Dalam imajinasi Amerika, Perang Vietnam tidak begitu dirayakan seperti yang dipikirkan dengan tekun. Pendekatan berwawasan ke dalam ini tercermin dalam film-film seperti "The Deer Hunter" dan "Apocalypse Now, " novel-novel terlaris dan memoar populer yang berkutat pada dampak psikologis perang.
Apakah perang sepadan dengan biayanya, manusia dan bukan? Apakah itu perang yang dapat dimenangkan atau ditakdirkan sejak awal? Apa pelajaran dan warisannya?
Pertanyaan-pertanyaan ini juga mendukung film dokumenter Perang Vietnam Ken Burns, yang ditayangkan perdana 17 September. Tetapi banyak yang lupa bahwa sebelum Perang Vietnam berakhir sebagai rawa Perang Dingin, itu dimulai sebagai upaya anti-komunis yang bermata jernih.
Sebagai seorang anak, saya selalu terpesona oleh komik; sekarang, sebagai sarjana studi budaya, saya sudah bisa memadukan hasrat ini dengan minat pada narasi perang. Komik - lebih dari media apa pun - mencerminkan lintasan naratif perang, dan bagaimana publik Amerika berevolusi dari yang umumnya mendukung perang menjadi ambivalen tentang tujuan dan prospeknya.
Suara rakyat
Sejarah perang sering diceritakan melalui pertempuran besar dan pandangan para jenderal dan politisi yang berkuasa.
Komik Amerika, di sisi lain, cenderung mencerminkan sikap populer dari era di mana mereka diproduksi. Karena serialisasi dan produksi massal, mereka secara unik diperlengkapi untuk menanggapi dinamika yang berubah dan pergeseran politik.

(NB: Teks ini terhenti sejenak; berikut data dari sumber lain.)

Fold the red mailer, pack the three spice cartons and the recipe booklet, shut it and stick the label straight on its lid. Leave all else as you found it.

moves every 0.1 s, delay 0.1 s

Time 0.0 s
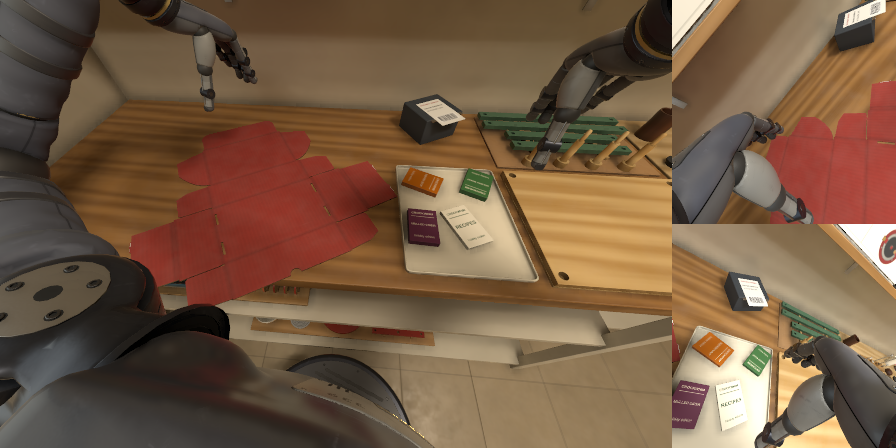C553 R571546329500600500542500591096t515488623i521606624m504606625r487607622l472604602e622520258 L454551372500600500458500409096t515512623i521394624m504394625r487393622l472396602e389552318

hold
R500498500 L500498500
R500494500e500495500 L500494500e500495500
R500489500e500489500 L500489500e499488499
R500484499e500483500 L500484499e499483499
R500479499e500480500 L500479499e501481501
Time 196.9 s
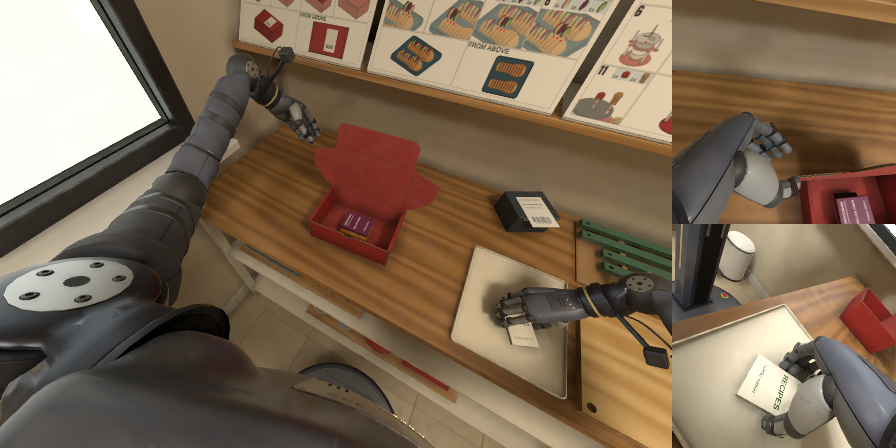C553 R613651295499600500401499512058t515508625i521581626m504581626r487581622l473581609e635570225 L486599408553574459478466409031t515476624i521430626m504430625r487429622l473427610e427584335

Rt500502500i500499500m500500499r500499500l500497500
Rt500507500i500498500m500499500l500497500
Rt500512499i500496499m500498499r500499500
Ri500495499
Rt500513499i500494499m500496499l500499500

Selama Depresi Hebat, Superman berperang melawan tuan tanah yang korup. Pada puncak Perang Dunia II, Kapten Amerika bentrok dengan Tengkorak Merah fasis. Transformasi Tony Stark menjadi Iron Man terjadi bersamaan dengan pertumbuhan kompleks industri militer selama Perang Dingin. Dan tim beragam X-Men pertama kali muncul selama gerakan hak-hak sipil. Alur cerita ini mencerminkan perubahan sikap orang-orang biasa, target pembaca komik-komik ini.

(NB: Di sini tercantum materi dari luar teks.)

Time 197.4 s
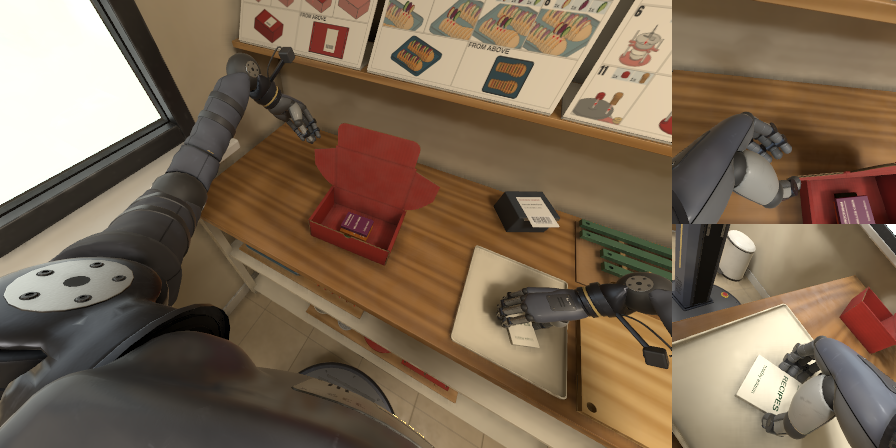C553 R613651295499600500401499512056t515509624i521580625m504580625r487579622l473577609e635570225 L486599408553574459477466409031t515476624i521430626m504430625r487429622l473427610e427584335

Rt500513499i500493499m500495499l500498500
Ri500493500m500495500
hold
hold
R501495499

Plot yang lebih baru termasuk demonstrasi Partai Teh, misi perdamaian yang gagal di Iran dan cerita yang keluar - semuanya menggarisbawahi fakta bahwa komik terus terlibat dengan urusan dan politik saat ini.
Sebagai mode "ingatan modern, " komik - mengutip sejarawan Prancis Pierre Nora - "hadapi kita dengan realisasi brutal perbedaan memori nyata ... dan sejarah, yang merupakan cara masyarakat modern kita yang sangat pelupa, didorong oleh perubahan, mengorganisir masa lalu "

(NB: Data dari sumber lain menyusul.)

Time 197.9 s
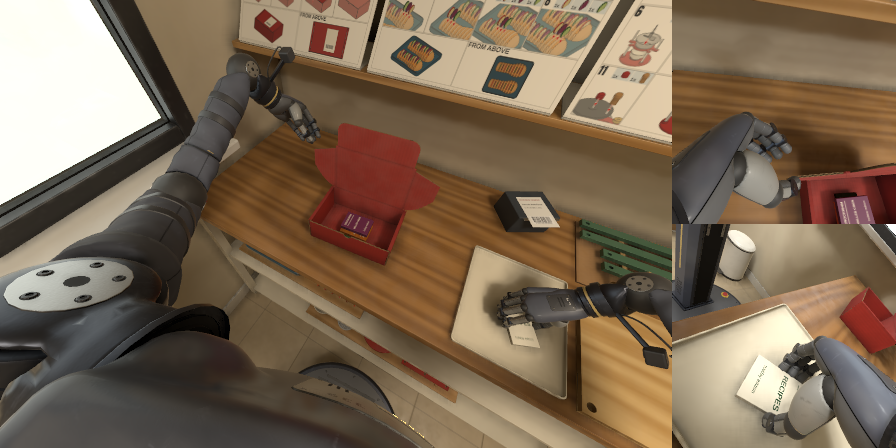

Dengan kata lain, komik adalah sejenis catatan sejarah; mereka adalah jendela menuju apa yang dipikirkan orang dan bagaimana mereka menafsirkan peristiwa - hampir secara real time.
Dari elang ke merpati
Komik diproduksi di tahun-tahun selama, setelah dan menjelang Perang Vietnam tidak berbeda.
Konflik, tentaranya, dan para veterannya yang kembali muncul dalam waralaba komik arus utama seperti "The Amazing Spider Man, " "Iron Man, " "Punisher, " "Thor, " "The X-Men" dan "Daredevil." prajurit - dan perang - bergeser selama konflik.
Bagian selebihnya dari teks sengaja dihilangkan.